Les intéressés ont mis l'accent sur le fait que tous ses thérapeutes
insistaient sur la nécessité de la poursuite d'un traitement complet et
régulier pour l'équilibre psychique et relationnel de B._______ et qu'en
absence de ce traitement adapté, la santé de la recourante se péjorerait
de manière à mettre sa vie ou son intégrité physique en danger.
Les recourants ont en outre observé que l'affirmation de l'ODM selon
laquelle une offre médicale adaptée existait en Bosnie apparaissait
exagérément optimiste. Ils ont cité la jurisprudence du Tribunal
administratif fédéral rendue sous références D-5626/2012 et
E-1094/2013.
M.
Les autres faits de la cause seront évoqués, si nécessaire, dans les
considérants en droit qui suivent.
Droit :
1.
1.1 Le Tribunal administratif fédéral (ci-après : le Tribunal), en vertu de
l’art. 31 de la loi du 17 juin 2005 sur le Tribunal administratif fédéral
(LTAF, RS 173.32), connaît des recours contre les décisions au sens de
l’art. 5 de la loi fédérale du 20 décembre 1968 sur la procédure
administrative (PA, RS 172.021) prises par les autorités mentionnées à
l’art. 33 LTAF.
En particulier, les décisions rendues par l’ODM concernant l’asile peuvent
être contestées, par renvoi de l’art. 105 de la loi du 26 juin 1998 sur l’asile
(LAsi, RS 142.31), devant le Tribunal, lequel statue alors définitivement,
sauf demande d’extradition déposée par l’Etat dont le requérant cherche
à se protéger (art. 83 let. d ch. 1 de la loi du 17 juin 2005 sur le Tribunal
fédéral [LTF, RS 173.110]).
E-271/2012
Page 8
1.2 Les recourants ont qualité pour recourir. Présenté dans la forme et les
délais prescrits par la loi, le recours est recevable (art. 48 et 52 PA et
art. 108 al. 1 LAsi).
2.
2.1 La demande de réexamen, déduite par la jurisprudence et la doctrine
de l'art. 66 PA et de l'art. 29 al. 1 et 2 de la Constitution fédérale de la
Confédération suisse du 18 avril 1999 (Cst., RS 101) (ATF 127 I 133
consid. 6 p. 137), suppose que le requérant invoque l'un des motifs de
révision prévus par l'art. 66 PA ou fasse valoir que les circonstances (de
fait ou de droit) se sont modifiées dans une mesure notable depuis le
prononcé de la première décision (cf. pour plus de détails ATAF 2010/27
consid. 2 p. 367ss ; cf. également ANDREA PFLEIDERER, in: Waldmann/
Weissenberger (éd.) Praxiskommentar zum Bundesgesetz über das
Verwaltungsverfahren, Zurich/Bâle/Genève 2009 [Praxiskommentar
VwVG], art. 58 PA n° 9s. p. 1159 et réf. cit.)

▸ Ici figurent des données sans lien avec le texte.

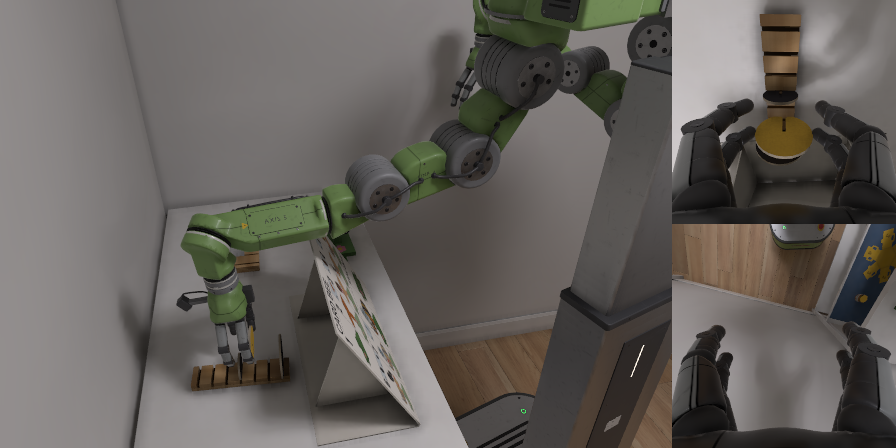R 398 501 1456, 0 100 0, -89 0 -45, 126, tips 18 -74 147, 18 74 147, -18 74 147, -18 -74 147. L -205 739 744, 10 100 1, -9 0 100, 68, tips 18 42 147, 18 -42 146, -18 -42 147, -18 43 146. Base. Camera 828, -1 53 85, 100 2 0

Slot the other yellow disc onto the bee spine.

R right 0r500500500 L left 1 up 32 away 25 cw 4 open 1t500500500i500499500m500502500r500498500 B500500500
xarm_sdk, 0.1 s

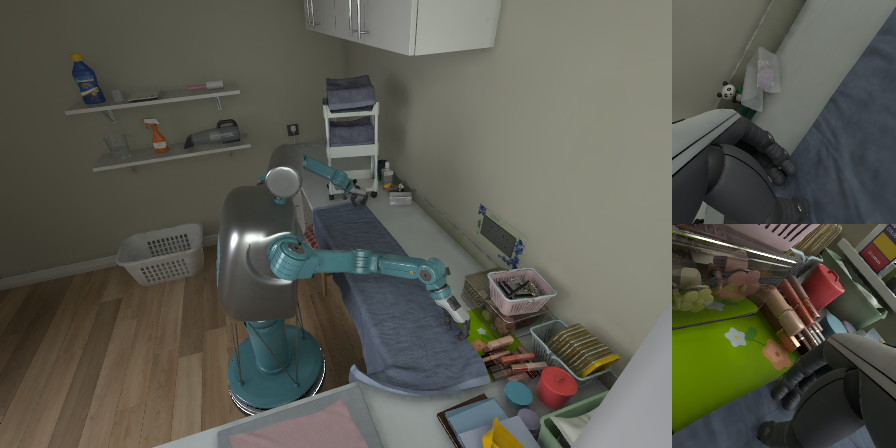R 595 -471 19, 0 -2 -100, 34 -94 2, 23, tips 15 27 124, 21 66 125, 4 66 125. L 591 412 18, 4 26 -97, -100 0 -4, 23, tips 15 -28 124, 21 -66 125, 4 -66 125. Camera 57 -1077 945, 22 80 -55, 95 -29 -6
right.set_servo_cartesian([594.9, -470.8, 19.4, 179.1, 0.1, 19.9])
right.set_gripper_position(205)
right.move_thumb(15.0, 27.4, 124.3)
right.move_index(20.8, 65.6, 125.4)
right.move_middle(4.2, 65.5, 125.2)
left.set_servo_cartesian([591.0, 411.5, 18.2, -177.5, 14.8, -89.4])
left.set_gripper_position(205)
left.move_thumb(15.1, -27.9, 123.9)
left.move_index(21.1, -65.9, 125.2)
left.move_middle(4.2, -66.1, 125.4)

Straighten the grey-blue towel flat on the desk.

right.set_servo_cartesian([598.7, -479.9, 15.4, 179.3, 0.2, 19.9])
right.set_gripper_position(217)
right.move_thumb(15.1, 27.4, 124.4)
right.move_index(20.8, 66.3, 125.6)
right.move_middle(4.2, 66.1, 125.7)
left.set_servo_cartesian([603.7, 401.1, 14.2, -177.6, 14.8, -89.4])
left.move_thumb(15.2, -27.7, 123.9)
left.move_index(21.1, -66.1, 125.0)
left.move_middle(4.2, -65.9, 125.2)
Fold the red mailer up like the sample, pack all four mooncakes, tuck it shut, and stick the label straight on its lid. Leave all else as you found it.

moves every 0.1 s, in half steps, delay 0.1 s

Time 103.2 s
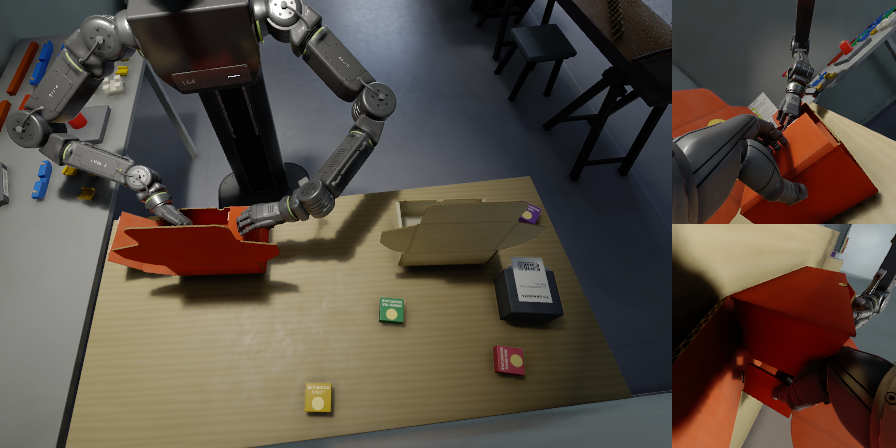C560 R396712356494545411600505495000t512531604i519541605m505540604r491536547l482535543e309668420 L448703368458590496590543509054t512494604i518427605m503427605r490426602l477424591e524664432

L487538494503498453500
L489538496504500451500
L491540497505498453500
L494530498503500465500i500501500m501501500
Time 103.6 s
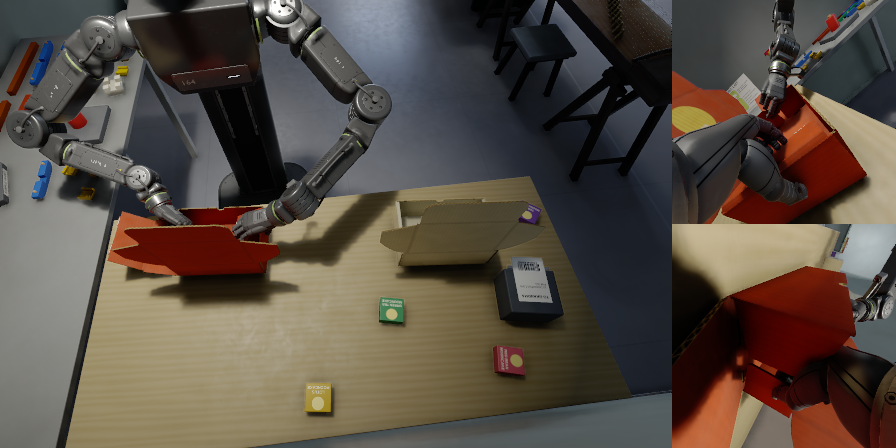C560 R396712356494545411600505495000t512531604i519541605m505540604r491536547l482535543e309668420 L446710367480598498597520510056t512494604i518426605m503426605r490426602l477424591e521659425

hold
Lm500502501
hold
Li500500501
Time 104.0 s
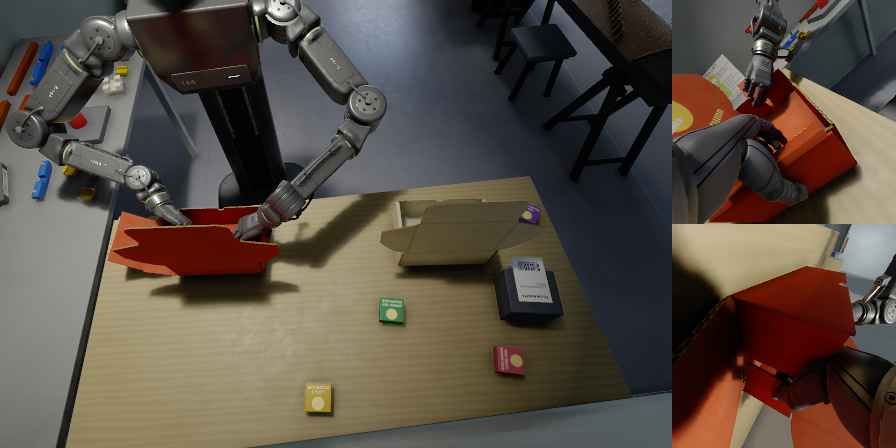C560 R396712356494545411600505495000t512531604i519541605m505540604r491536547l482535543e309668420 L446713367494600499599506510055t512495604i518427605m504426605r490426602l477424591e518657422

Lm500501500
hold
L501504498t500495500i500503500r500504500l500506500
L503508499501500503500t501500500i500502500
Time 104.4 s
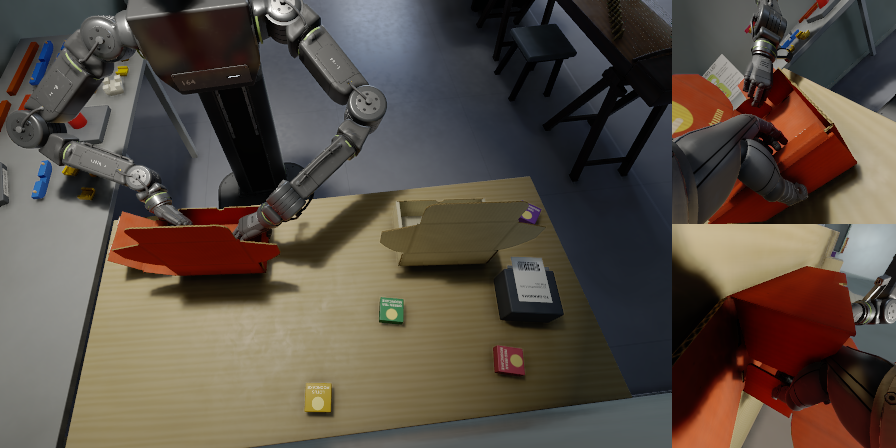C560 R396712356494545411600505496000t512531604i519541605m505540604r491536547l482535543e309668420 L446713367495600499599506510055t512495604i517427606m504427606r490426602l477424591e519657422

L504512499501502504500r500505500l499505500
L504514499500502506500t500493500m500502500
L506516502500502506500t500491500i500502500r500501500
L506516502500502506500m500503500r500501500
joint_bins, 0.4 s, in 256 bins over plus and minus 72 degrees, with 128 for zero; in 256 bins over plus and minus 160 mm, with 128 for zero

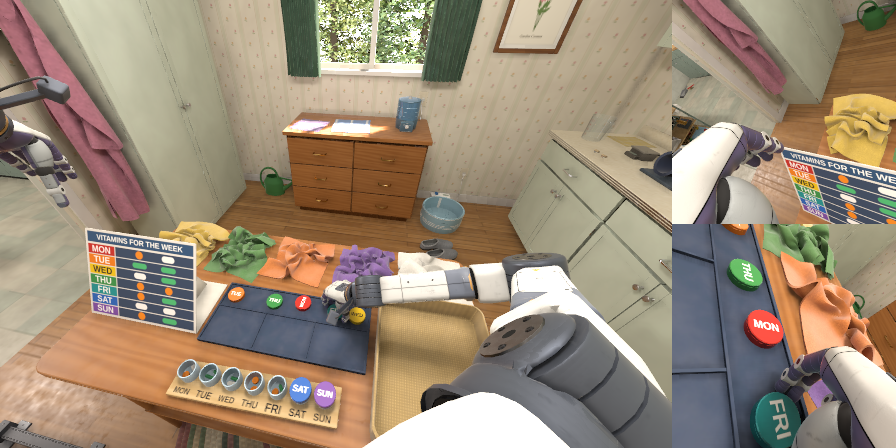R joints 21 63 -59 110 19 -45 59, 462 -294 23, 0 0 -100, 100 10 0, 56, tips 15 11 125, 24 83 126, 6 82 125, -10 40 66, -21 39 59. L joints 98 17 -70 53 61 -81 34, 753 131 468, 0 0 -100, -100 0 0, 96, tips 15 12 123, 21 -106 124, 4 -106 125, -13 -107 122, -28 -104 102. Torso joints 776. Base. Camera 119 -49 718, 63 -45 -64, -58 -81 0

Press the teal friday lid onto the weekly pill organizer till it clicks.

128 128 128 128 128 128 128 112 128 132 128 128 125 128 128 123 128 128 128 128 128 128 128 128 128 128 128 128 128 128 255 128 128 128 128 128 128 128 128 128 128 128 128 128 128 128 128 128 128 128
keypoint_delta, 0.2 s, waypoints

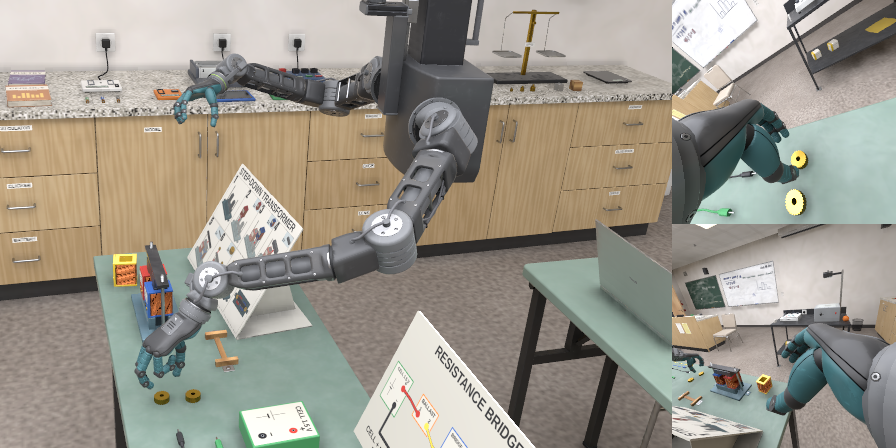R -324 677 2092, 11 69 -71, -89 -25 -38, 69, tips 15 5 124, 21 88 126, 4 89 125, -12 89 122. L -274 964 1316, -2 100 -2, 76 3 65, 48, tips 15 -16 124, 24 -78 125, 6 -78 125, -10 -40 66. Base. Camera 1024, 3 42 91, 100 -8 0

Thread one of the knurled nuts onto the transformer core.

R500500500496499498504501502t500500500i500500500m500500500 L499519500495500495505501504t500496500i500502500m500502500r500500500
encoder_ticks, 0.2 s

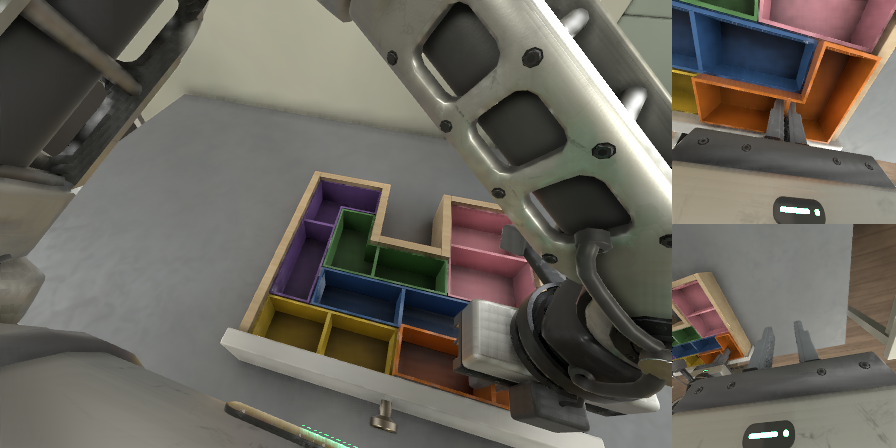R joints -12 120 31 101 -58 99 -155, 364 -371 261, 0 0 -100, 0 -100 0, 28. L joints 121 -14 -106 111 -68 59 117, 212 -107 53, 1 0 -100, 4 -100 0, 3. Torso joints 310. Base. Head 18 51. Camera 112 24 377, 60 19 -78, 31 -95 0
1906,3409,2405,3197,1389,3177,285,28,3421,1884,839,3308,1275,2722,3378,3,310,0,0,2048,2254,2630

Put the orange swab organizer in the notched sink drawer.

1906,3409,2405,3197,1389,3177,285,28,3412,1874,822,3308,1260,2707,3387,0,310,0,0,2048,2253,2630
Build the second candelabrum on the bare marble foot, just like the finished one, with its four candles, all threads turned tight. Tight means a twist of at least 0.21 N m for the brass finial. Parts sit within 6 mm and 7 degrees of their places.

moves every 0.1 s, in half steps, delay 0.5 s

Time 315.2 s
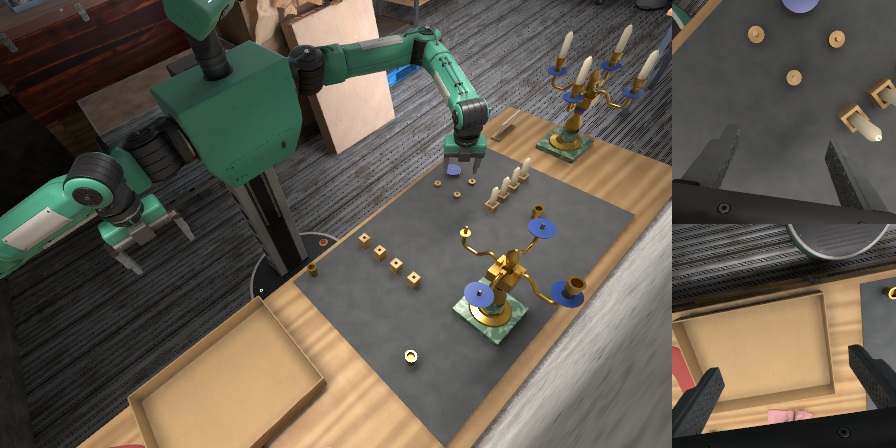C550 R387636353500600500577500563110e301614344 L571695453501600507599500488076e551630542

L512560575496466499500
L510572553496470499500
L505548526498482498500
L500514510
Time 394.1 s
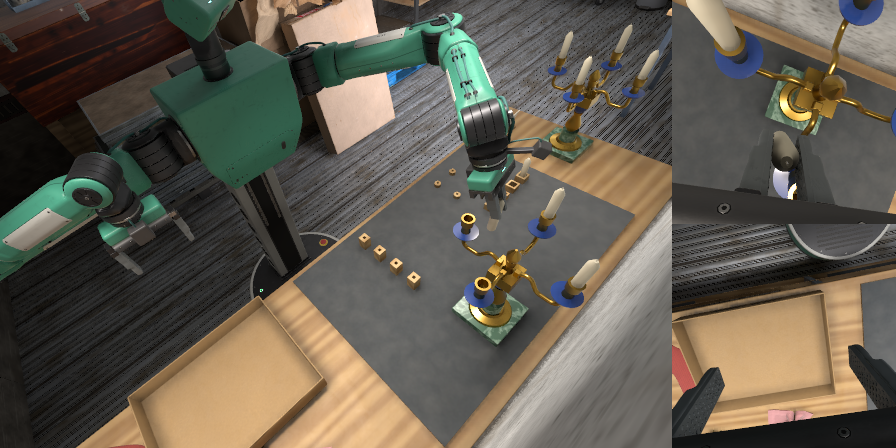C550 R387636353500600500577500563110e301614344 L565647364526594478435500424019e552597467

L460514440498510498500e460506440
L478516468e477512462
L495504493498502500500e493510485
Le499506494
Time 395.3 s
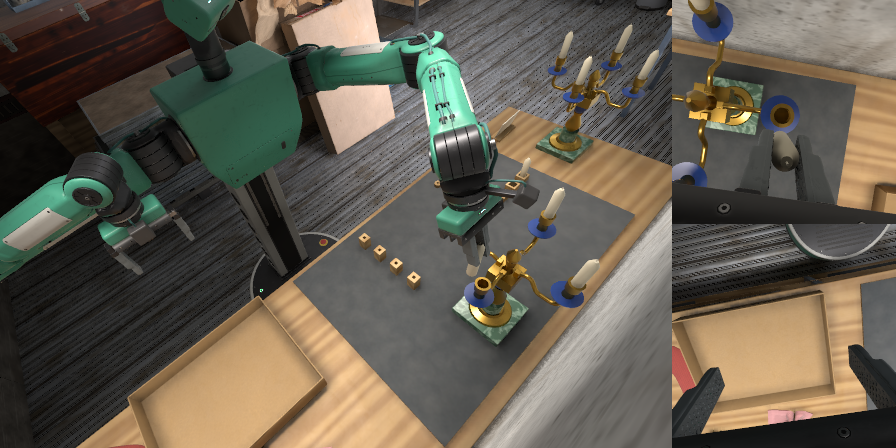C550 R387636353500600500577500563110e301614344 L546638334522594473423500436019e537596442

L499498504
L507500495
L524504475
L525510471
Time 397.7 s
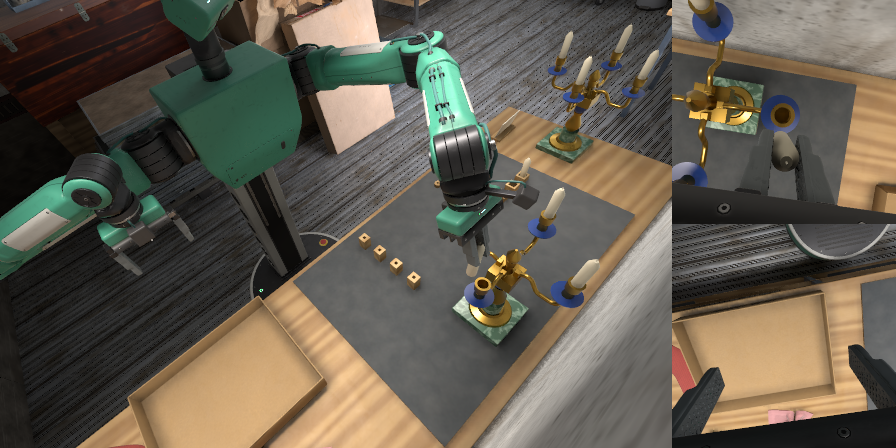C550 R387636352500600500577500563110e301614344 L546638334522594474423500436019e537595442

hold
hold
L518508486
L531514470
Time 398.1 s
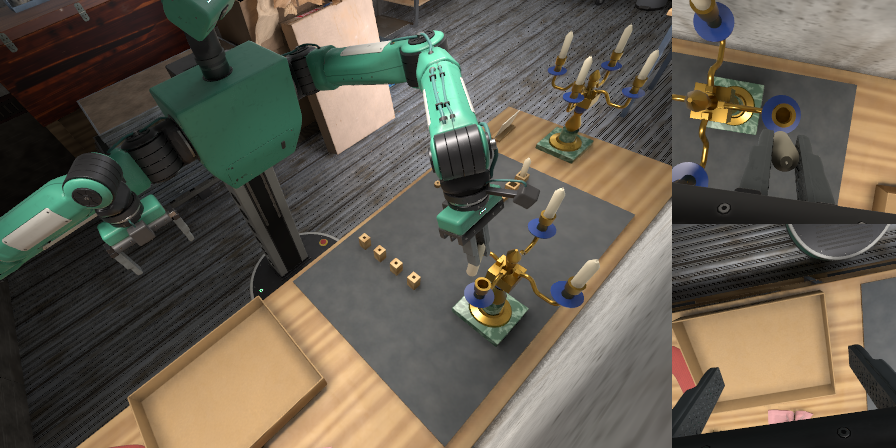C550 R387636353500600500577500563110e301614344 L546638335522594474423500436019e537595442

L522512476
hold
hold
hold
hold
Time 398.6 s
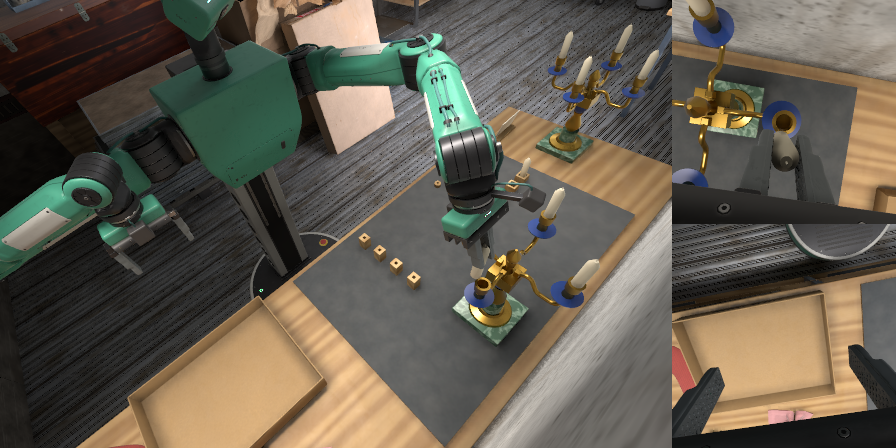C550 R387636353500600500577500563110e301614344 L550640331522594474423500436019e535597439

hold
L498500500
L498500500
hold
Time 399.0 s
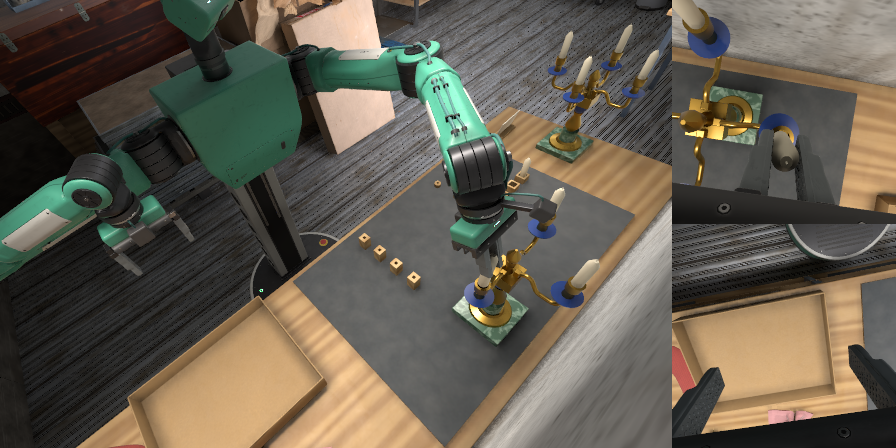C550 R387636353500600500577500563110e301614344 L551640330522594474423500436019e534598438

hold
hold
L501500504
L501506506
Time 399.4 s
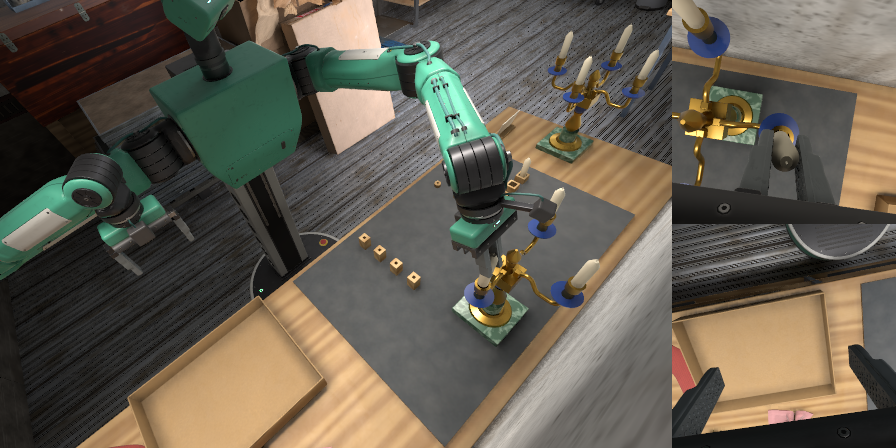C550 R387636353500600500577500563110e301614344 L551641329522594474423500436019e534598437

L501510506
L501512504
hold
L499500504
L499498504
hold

Selon la jurisprudence et la doctrine en matière de révision (applicable en
matière de réexamen), les faits nouveaux et preuves nouvelles au sens
de l'art. 66 PA ne peuvent entraîner la révision que s'ils sont importants et
décisifs, c'est-à-dire que les faits doivent être de nature à influer - ensuite
d'une appréciation juridique correcte - sur l'issue de la contestation, et les
moyens de preuve offerts propres à les établir (ATF 127 V 353 consid. 5a
p. 358, ATF 118 II 199 consid. 5 p. 205 ; cf. également KARIN SCHERRER,
Praxiskommentar VwVG, art. 66 PA n° 25 p. 1306 et réf. cit., YVES
DONZALLAZ, Loi sur le Tribunal fédéral, Commentaire, Berne 2008, n°
4704 p. 194s. et réf. cit.).
2.2 En outre, une demande de réexamen ne saurait servir à remettre
continuellement en cause des décisions administratives entrées en force
de chose jugée et d'éluder les dispositions légales sur les délais de
recours (cf. ATF 136 II 177 consid. 2.1 p. 181 et jurisp. cit. ; cf. également
Jurisprudence et informations de la Commission suisse de recours en
matière d’asile [JICRA] 2003 n° 17 consid. 2b p. 104 et jurisp. cit.). En
conséquence et par analogie avec l'art. 66 al. 3 PA, il y a lieu d'exclure le
réexamen d'une décision de première instance entrée en force lorsque le
requérant le sollicite en se fondant sur des moyens qu'il aurait pu
invoquer par la voie de recours contre cette décision au fond.
E-271/2012
Page 9
2.3 Enfin, la requête de nouvel examen ne peut permettre une nouvelle
appréciation de faits déjà connus en procédure ordinaire (cf. JICRA 2003
n° 7 p. 45 et jurisp. cit.).
3.
3.1 La première question qui se pose est donc de savoir si les faits
motivant la demande de réexamen sont nouveaux, à savoir s'il s'agit
d'éléments postérieurs à la fin de la procédure ordinaire, de points
ignorés des recourants à ce moment, ou de faits dont il ne pouvait ou
n'avait pas de raison de se prévaloir à l'époque.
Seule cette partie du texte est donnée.